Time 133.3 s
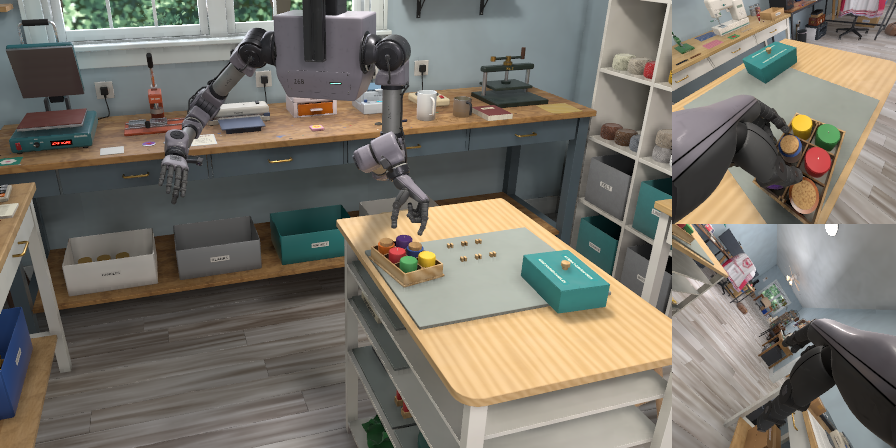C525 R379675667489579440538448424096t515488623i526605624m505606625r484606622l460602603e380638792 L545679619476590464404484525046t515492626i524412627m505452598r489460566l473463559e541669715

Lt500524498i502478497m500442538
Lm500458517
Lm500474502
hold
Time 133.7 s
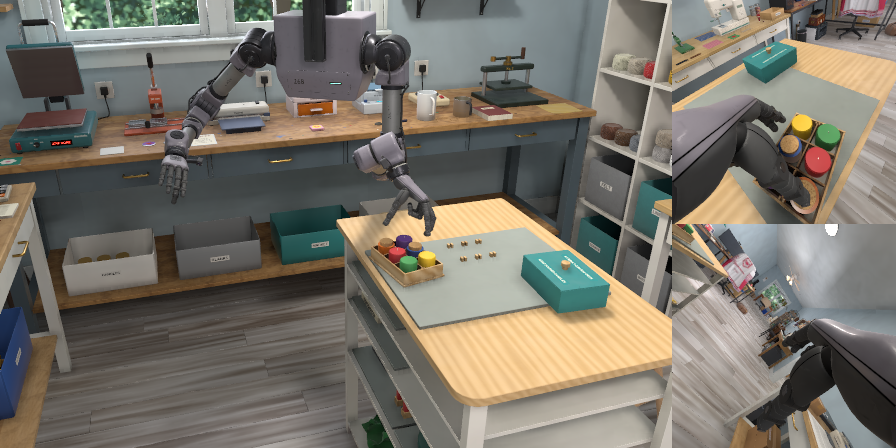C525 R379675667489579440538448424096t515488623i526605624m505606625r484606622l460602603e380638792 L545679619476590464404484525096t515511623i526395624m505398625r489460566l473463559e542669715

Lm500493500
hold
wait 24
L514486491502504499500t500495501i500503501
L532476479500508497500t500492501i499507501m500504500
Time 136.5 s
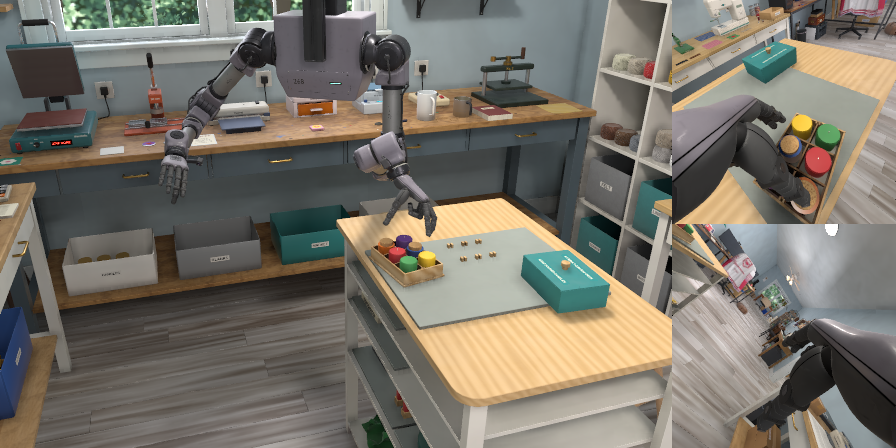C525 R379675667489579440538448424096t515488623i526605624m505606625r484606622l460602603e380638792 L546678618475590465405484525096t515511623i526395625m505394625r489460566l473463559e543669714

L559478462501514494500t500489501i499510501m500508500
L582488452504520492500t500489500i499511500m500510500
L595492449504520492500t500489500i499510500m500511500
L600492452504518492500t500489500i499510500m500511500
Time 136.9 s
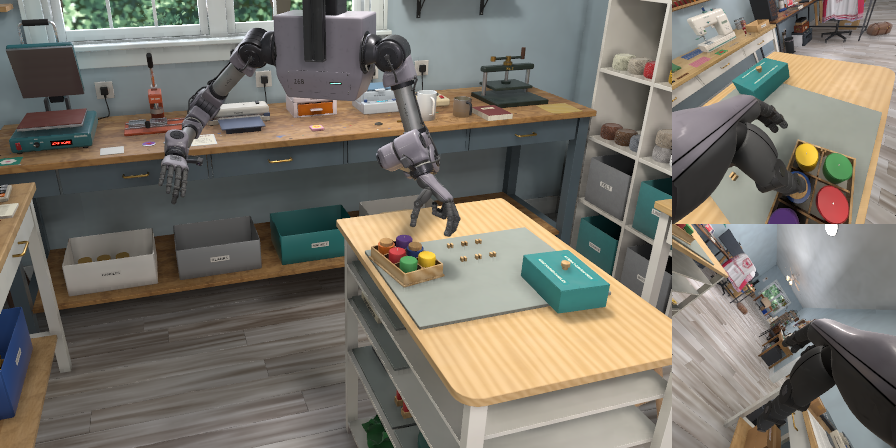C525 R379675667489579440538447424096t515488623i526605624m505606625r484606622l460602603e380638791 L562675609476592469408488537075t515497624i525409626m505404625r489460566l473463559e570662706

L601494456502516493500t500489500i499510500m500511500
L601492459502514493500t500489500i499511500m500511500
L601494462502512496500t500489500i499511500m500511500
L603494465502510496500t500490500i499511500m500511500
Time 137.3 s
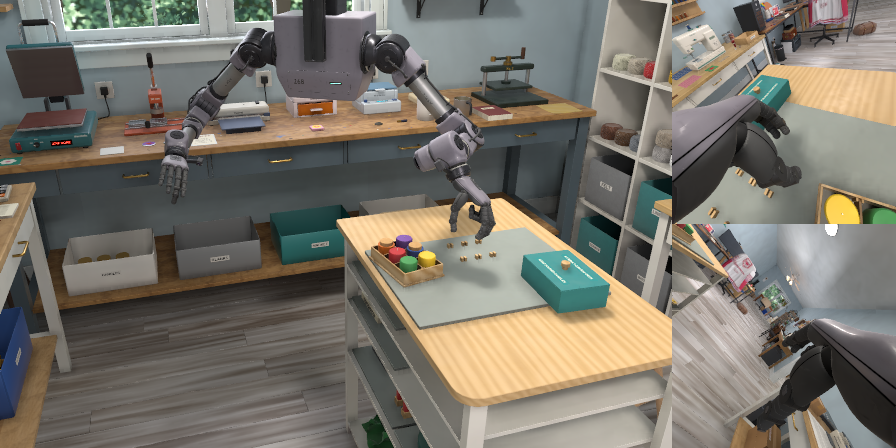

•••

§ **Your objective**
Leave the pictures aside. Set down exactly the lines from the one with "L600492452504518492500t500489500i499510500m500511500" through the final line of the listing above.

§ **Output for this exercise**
L600492452504518492500t500489500i499510500m500511500
Time 136.9 s
C525 R379675667489579440538447424096t515488623i526605624m505606625r484606622l460602603e380638791 L562675609476592469408488537075t515497624i525409626m505404625r489460566l473463559e570662706

L601494456502516493500t500489500i499510500m500511500
L601492459502514493500t500489500i499511500m500511500
L601494462502512496500t500489500i499511500m500511500
L603494465502510496500t500490500i499511500m500511500
Time 137.3 s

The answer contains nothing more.